Краткая история Франции — страница 47 из 77


Максимилиан Робеспьер (по происхождению де Робеспьер, свое имя он сократил в 1789 г.) разительно отличался от Мирабо и Дантона. Последние не обладали приятной внешностью, а Робеспьер представлял собой настоящего денди, всегда безукоризненно одетого в первоклассно сшитые костюмы, обычно темно-зеленого цвета, идеально подчеркивающего цвет его глаз. Его волосы были тщательно уложены и напудрены. Небольшой и худенький, он прибавлял себе роста туфлями на каблуках и ходил в них очень быстро, короткими нервными шажками.
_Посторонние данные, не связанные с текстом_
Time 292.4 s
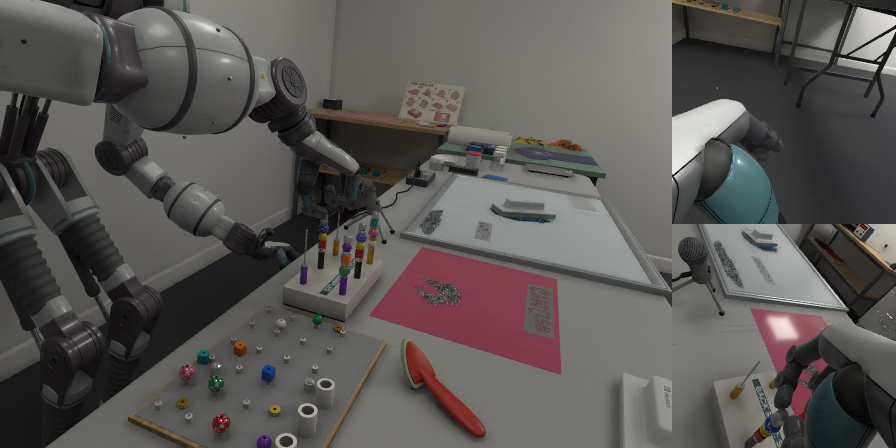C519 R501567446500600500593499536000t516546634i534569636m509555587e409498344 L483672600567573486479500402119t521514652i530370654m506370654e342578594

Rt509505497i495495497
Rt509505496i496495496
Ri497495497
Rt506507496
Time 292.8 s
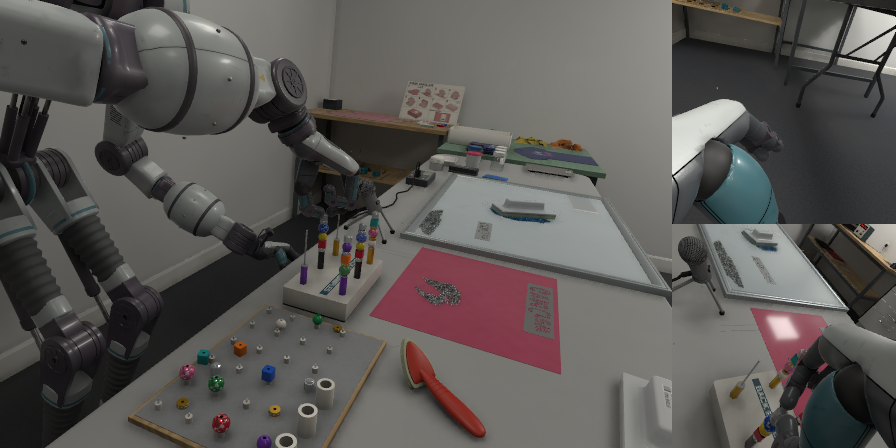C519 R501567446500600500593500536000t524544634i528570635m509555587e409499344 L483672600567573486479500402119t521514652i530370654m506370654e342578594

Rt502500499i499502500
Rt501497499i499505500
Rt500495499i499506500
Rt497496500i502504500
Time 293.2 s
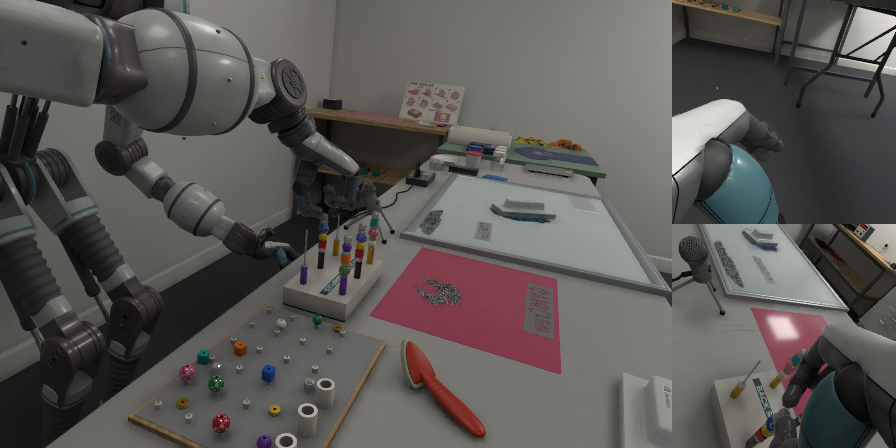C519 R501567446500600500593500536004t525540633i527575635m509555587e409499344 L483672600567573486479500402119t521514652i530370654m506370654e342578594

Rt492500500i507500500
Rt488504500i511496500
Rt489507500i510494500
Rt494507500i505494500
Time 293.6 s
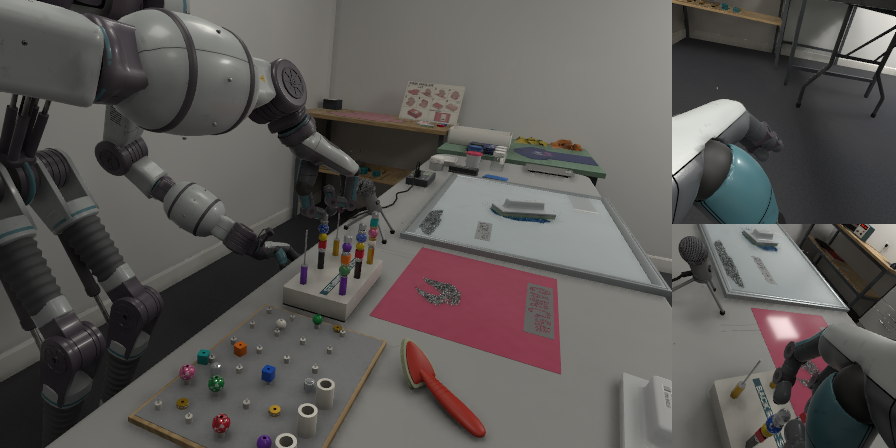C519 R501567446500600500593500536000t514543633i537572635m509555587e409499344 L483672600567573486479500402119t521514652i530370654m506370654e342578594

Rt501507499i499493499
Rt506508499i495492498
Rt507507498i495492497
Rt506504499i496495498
Робеспьер полностью оправдывал собственное прозвище – «неподкупный идеалист»; он, конечно, таким и являлся. Он тратил деньги на свой гардероб, но других трат у него было удивительно мало. Близких друзей он не имел; женщины для него ничего не значили, так же как еда и выпивка. Робеспьер жил на хлебе, фруктах и кофе. Никто никогда не слышал, как он смеется, редко кто видел его улыбку. При этом в нем была поразительная энергия. «Этот человек далеко пойдет, – сказал Мирабо незадолго до своей смерти. – Он верит в то, что говорит».
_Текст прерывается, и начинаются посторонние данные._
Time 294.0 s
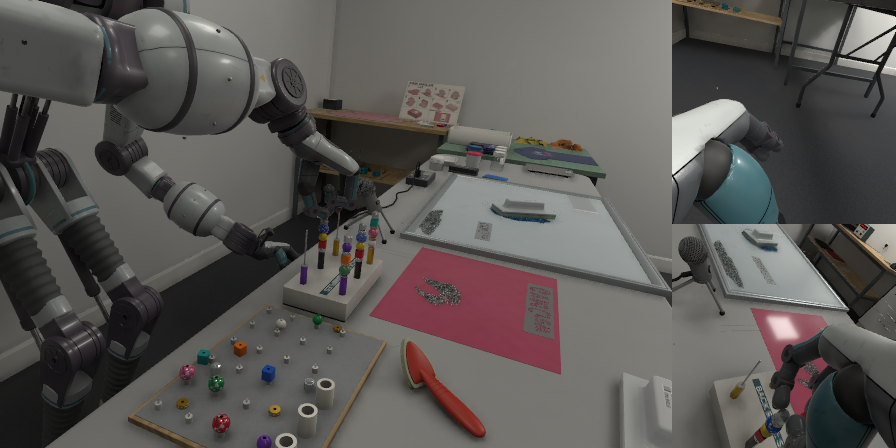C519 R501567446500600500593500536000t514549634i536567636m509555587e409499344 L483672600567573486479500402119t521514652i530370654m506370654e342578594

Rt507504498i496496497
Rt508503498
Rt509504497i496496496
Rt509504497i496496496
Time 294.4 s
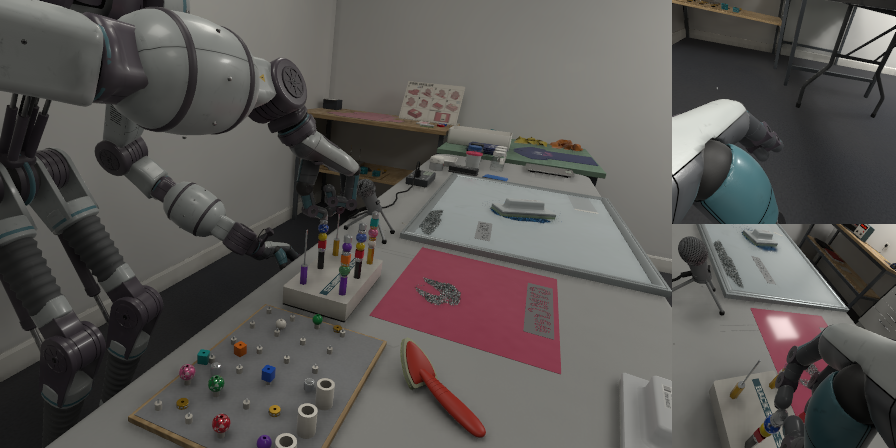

В марте 1790 г. Робеспьера избрали президентом Якобинского клуба, и он поддержал клуб в самые сложные дни, когда многие члены вышли из его состава (в знак протеста против петиции за свержение короля), чтобы сформировать другой, более умеренный клуб фельянов. Славу Робеспьера дополнительно увеличили и военные поражения 1792 г. Он всегда выступал против войны – его враги считали, что из малодушия. Он действительно никогда не участвовал в массовых демонстрациях; в августе, когда толпа штурмовала Тюильри, жирондисты упрекали Робеспьера в том, что он спрятался в подвале. Марат, что характерно, не выбирал слов. «Робеспьер, – говорил он, – бледнеет при виде сабли». Возможно, он не лгал, однако нет никаких сомнений, что летом 1793 г. Максимилиан Робеспьер был лучшим председателем Комитета общей безопасности.
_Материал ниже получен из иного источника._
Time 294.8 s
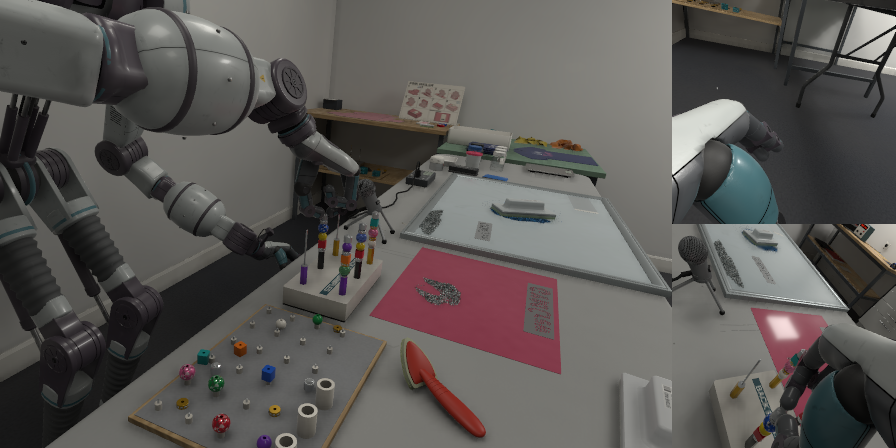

Уже пролилось так много крови, что казалось, еще одну новую смерть никто просто не заметит, но тем летом было совершено убийство, поднявшее весь Париж: молодая фанатичная жирондистка Шарлотта Корде зарезала Жан-Поля Марата. Войдя к Марату, она нашла его лежащим в лечебной ванне, обернутым в полотенца – это был единственный способ облегчить страдания от кожной болезни, превратившей его жизнь в постоянное мучение. Она подала Марату письмо со списком изменников, замешанных в подготовке восстания в ее родном городе Кан. Он списал имена, проворчав: «Все пойдут на гильотину», – и на этих словах девушка вонзила ему в грудь шестидюймовый [чуть больше 15 см] кухонный нож. Марат умер на месте, Шарлотта – через четыре дня на эшафоте. Она преуспела лишь в том, чтобы превратить его в мученика: бюст Марата водрузили в зале Конвента, его останки благоговейно захоронили в Пантеоне, в его честь переименовывали улицы и площади по всей Франции. Убийство также запечатлели на нескольких картинах, включая знаменитое произведение Marat assassiné – «Смерть Марата»[133] убежденного якобинца Жака Луи Давида, который сам голосовал за смерть короля.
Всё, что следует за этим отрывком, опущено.